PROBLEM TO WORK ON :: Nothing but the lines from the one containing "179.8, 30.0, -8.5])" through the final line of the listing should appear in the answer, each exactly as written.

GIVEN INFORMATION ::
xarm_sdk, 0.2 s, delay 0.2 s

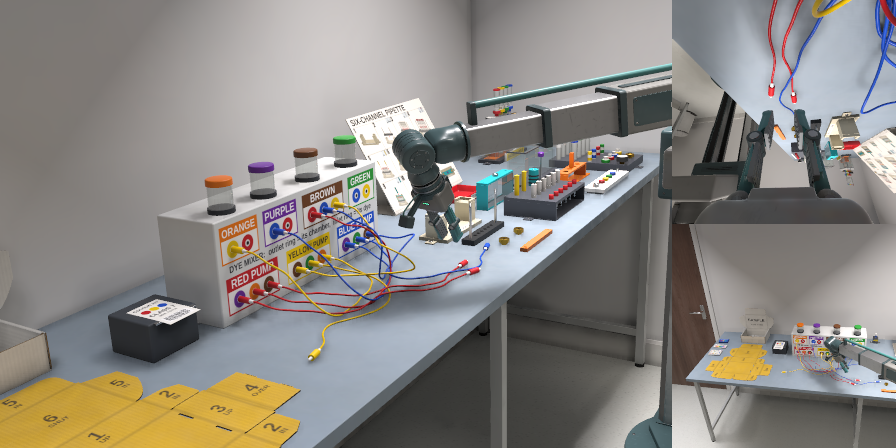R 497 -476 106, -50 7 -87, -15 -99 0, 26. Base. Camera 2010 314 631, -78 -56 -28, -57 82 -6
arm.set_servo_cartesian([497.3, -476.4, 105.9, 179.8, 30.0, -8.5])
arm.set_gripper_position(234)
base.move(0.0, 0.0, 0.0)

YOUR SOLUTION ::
arm.set_servo_cartesian([497.3, -476.4, 105.9, 179.8, 30.0, -8.5])
arm.set_gripper_position(234)
base.move(0.0, 0.0, 0.0)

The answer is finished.